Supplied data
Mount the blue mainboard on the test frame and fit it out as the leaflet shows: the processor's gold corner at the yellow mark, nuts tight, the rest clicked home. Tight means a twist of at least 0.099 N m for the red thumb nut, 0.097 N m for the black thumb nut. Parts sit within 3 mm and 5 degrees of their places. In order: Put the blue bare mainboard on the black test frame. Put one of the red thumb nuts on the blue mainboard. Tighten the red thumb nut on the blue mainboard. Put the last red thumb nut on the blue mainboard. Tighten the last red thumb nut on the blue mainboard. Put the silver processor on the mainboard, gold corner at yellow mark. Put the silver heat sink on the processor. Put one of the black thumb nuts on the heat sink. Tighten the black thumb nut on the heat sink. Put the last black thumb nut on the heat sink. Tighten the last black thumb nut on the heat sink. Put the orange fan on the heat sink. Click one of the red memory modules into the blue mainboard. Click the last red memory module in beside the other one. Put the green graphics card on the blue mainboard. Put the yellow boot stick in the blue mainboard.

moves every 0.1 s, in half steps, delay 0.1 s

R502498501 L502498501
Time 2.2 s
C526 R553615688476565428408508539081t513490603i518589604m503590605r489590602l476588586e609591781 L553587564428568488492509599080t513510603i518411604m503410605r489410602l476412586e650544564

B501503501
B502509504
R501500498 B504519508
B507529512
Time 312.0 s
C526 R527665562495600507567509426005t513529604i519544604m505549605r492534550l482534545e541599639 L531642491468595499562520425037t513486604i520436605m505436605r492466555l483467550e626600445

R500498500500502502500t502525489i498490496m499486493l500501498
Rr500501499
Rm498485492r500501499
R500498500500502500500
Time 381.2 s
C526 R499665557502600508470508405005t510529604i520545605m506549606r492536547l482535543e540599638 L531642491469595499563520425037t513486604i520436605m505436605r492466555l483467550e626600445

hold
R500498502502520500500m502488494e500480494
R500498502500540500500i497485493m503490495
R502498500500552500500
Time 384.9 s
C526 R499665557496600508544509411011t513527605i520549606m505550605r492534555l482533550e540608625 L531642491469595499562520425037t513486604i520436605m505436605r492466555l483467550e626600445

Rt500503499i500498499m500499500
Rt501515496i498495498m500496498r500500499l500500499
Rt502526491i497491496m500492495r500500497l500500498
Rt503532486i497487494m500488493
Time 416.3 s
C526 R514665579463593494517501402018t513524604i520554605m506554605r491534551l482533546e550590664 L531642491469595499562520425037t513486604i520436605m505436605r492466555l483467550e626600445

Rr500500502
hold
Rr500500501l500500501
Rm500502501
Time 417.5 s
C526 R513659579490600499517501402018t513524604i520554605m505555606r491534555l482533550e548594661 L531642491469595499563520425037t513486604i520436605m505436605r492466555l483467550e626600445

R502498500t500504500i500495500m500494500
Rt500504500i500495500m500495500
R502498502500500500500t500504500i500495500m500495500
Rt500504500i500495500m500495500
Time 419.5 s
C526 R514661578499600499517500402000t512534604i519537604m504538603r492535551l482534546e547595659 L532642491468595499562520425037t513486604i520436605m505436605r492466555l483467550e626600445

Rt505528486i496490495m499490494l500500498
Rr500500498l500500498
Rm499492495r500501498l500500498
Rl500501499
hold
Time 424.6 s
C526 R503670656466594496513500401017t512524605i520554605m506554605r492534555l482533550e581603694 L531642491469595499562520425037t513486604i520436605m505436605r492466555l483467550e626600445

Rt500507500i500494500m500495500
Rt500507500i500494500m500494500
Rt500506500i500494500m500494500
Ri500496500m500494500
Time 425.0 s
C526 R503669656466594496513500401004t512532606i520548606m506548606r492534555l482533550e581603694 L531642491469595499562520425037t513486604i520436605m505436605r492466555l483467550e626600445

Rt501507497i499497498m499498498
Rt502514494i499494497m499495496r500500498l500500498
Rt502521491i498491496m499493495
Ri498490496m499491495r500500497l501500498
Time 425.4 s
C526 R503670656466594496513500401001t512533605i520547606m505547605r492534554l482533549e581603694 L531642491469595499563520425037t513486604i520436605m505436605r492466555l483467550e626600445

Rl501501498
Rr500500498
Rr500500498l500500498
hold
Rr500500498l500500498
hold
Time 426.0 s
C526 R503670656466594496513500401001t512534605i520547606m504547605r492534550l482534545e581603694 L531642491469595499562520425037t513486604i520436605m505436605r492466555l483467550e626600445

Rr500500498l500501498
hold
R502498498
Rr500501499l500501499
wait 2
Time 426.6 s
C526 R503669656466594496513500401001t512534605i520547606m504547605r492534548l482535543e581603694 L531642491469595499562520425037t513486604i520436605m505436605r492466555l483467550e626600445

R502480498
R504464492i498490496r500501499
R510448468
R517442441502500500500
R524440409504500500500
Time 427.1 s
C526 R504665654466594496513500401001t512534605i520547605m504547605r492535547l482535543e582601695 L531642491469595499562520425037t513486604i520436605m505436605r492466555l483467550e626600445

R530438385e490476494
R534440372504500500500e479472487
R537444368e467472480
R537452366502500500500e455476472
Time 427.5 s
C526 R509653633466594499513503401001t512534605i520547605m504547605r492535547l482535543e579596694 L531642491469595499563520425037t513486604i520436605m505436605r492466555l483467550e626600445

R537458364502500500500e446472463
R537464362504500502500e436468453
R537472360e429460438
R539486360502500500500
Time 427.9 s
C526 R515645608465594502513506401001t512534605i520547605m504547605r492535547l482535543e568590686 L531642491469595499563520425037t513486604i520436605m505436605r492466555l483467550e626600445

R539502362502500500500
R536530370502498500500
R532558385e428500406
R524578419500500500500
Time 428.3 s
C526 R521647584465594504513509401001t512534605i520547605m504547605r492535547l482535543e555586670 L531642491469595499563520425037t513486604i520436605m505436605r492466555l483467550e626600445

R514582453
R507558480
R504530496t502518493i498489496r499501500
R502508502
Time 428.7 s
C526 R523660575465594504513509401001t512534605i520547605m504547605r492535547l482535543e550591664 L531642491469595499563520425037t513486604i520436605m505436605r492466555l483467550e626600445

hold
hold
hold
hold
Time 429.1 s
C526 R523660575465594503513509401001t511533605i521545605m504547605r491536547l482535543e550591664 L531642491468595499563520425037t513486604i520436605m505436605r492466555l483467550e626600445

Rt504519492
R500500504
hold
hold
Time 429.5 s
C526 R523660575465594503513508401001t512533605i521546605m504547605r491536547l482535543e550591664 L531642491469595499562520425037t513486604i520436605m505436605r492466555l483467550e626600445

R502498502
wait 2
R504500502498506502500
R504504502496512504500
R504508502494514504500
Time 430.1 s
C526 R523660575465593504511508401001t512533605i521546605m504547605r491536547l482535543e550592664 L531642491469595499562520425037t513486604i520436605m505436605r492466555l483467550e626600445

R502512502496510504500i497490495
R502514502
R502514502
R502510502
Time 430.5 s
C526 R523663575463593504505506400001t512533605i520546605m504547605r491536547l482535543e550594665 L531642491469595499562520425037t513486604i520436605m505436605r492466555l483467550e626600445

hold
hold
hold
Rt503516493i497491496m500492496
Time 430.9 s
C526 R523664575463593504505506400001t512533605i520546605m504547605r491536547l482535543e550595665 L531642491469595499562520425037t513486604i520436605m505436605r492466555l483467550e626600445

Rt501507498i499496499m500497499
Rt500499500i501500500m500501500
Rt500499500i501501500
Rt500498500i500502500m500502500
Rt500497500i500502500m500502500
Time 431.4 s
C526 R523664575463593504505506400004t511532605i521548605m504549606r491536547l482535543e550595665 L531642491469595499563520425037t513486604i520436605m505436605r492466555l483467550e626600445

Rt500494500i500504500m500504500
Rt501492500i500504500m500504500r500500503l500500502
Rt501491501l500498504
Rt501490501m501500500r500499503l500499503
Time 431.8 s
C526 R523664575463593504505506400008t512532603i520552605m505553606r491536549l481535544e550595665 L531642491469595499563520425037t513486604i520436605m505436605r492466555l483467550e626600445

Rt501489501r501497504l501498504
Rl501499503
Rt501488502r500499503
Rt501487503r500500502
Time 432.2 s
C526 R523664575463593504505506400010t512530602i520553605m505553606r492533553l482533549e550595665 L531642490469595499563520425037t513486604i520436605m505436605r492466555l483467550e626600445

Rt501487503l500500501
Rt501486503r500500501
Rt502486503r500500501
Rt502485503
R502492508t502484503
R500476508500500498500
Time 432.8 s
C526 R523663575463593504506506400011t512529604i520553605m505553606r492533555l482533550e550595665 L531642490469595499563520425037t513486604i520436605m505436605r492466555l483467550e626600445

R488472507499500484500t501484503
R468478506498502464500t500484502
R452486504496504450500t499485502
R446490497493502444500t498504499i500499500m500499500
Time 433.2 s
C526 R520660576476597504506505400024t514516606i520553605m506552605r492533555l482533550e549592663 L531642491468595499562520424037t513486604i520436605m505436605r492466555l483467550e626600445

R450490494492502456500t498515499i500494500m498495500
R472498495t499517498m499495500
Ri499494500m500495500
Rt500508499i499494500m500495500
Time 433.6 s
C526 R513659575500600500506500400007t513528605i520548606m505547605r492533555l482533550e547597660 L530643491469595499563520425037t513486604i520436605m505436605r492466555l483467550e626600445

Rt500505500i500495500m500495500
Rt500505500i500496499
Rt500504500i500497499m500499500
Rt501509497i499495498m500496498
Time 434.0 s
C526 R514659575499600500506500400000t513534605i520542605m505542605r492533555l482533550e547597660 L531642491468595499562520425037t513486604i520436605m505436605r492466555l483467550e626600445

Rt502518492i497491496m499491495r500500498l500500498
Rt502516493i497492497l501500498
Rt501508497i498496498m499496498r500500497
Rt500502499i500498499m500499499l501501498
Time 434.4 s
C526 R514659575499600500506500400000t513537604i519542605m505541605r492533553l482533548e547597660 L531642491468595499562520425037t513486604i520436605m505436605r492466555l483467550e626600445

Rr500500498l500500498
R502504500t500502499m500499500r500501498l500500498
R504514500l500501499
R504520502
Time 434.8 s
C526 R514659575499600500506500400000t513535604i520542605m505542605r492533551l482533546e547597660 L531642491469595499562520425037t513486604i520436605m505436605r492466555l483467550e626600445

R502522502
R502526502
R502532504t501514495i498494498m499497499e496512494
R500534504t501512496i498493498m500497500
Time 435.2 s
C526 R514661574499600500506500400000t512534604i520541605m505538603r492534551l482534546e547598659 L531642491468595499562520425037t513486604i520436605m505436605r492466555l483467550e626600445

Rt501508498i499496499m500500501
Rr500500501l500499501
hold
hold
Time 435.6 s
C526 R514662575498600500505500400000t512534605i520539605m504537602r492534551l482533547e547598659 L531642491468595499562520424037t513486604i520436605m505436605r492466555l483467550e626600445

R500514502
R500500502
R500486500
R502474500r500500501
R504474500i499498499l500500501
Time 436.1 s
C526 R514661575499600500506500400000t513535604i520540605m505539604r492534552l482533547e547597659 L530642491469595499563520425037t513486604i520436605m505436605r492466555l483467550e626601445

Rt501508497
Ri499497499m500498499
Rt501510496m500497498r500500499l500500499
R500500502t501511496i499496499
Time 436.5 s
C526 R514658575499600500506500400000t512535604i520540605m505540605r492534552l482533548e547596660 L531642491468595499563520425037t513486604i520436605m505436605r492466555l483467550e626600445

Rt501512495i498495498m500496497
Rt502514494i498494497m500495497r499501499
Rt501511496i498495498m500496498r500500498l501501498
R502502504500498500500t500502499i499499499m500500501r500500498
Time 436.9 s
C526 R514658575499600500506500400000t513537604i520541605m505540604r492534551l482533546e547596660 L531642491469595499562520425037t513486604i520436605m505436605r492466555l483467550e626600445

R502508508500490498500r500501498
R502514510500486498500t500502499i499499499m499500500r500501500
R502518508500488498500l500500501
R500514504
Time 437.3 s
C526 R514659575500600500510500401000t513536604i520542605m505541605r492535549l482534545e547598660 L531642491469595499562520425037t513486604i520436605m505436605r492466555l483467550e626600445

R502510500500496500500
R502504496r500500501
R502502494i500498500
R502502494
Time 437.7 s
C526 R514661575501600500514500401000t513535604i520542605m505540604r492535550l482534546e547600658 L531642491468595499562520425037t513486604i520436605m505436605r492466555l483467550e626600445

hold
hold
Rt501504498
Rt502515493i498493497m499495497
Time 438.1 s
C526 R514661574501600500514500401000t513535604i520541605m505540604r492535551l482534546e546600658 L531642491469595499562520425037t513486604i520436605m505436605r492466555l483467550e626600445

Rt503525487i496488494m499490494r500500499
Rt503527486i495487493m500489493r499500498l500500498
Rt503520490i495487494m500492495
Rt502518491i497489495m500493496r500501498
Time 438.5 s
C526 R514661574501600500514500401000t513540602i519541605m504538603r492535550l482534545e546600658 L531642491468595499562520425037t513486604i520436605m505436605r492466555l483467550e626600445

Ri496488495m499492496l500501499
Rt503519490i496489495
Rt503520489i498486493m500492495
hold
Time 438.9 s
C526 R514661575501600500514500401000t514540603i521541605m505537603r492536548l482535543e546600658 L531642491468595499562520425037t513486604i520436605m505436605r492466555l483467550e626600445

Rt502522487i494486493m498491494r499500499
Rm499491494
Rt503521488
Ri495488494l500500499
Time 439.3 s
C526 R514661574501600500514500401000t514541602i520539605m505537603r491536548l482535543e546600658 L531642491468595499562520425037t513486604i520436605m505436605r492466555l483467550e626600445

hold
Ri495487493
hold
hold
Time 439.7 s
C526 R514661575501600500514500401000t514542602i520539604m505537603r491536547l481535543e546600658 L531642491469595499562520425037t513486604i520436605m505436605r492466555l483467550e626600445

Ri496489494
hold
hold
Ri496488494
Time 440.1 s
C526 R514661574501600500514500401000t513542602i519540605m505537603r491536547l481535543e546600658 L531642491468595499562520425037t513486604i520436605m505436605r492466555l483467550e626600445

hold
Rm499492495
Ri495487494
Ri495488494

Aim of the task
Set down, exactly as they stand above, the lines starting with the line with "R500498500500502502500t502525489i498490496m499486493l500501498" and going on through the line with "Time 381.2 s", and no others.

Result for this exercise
R500498500500502502500t502525489i498490496m499486493l500501498
Rr500501499
Rm498485492r500501499
R500498500500502500500
Time 381.2 s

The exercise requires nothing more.